Lagos, Nigeria’s commercial capital has one more thing to worry about as Fitch maintains its B+ ratings still with a negative outlook.
In a ratings opinion released by Fitch affirmed Lagos State’s Long-Term Foreign and Local Currency Issuer Default Ratings (IDRs) at ‘B+’ with Negative Outlook and Short-Term Foreign Currency IDR at ‘B’. The National Long-Term Rating has been affirmed at ‘AA+(nga)’, with a Stable Outlook. The Long-term local currency on the state’s MTN programme as well as senior unsecured bonds have also been affirmed at ‘B+’/ ‘AA+(nga)’.
Fitch said the affirmation reflects the state’s weak socio-economic indicators by international standards. It also reflects Fitch’s expectations of resilient operating performance in the medium term adequate transparency compared with national standards and satisfactory debt metrics. The Negative Outlook reflects that of Nigeria (‘B+’/Negative).
You might be wondering what the kay drivers of the ratings are, see below”
Fitch said Lagos benefits from a diversified revenue structure, and especially from strong internally generated revenues (IGR), which we expect to support our forecast of an operating margin of around 50% over the medium term. This, in tandem with the administration’s commitment to keep cost growth under double-digit inflation, should mitigate pressure from a potential decline in oil-related state statutory allocations from the Federal Accounts Allocation Committee (FAAC).
There is also a strong management which according to Fitch is a contributing factor to the positive rating. After a 20% drop in 2015, Fitch expects political continuity following last elections to boost capex over the medium term up to an annual average of NGN450bn over 2017-2019, mostly focused on transportation, water, health, education and social protection. We expect the administration’s efforts to improve transparency and accountability, together with a larger recourse to public-private partnerships, will attract foreign investments and, ultimately, sustain the state’s revenue.

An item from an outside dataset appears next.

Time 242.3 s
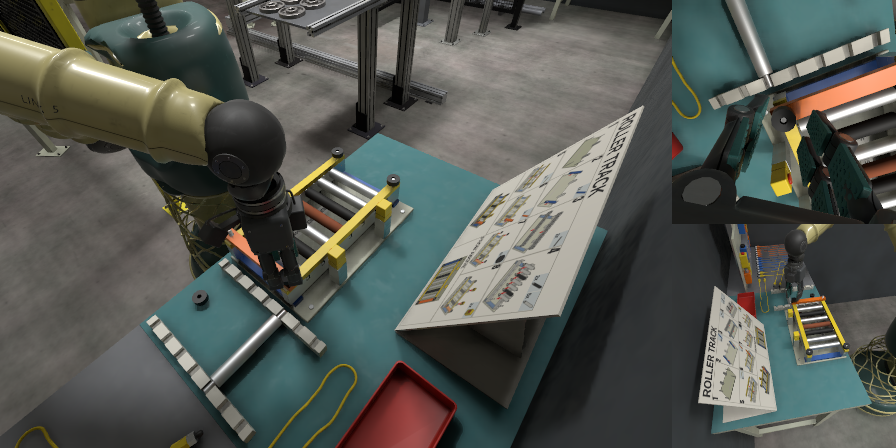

Lagos’ debt will grow over the medium term up to NGN1 trillion or over 150% of tax revenues, driven by a demanding capex programme and the negative effect of the Naira devaluation. Fitch expects debt sustainability to remain adequate, with a pay-back (debt-to-current balance) ratio of around three years. Liquidity, averaging NGN100bn over the medium term and equivalent to approximately 1x annual debt service requirements, should not be a risk.
Despite its weak socio-economic indicators by international standards, Lagos is considered Nigeria’s economic powerhouse as its GDP accounts for 20%-25% of national GDP. Domestic production is fuelled by its diversified economy, with services, construction, transport and industry making up 80% of the local economy. Given its limited reliance on oil- related activities, Fitch believes that Lagos’ socio-economic indicators will further improve as we forecast local GDP growth to outperform national real GDP growth, at 4.5%-5.5% in 2016-2017.
As to why Lagos state has a negative outlook, Fitch said that a downgrade of the sovereign’s ratings would lead to a corresponding action on Lagos’ IDRs. In the absence of a sovereign downgrade, an operating margin declining towards 30%, unfavourable changes in the national tax policy, debt rising beyond Fitch’s expectations over the medium term and economic instability, even at the local level, could lead to a downgrade.
A sovereign upgrade may be reflected in Lagos’ ratings, provided that budgetary improvements reduce debt levels to 1x the budget size. Further improvement of the local economy giving additional boost to IGR would also be positive for the ratings.
Lagos is running an expansionary budget in the last two years of its present government. There are infrastructure upgrade and knock downs goin on. The state will be wary not to take on too much debt. In the last part of December, the government sold NGN60 billion debt. There is also another NGN500 billion debt that will be sold later this year to be expended on transport infrastructure of the state.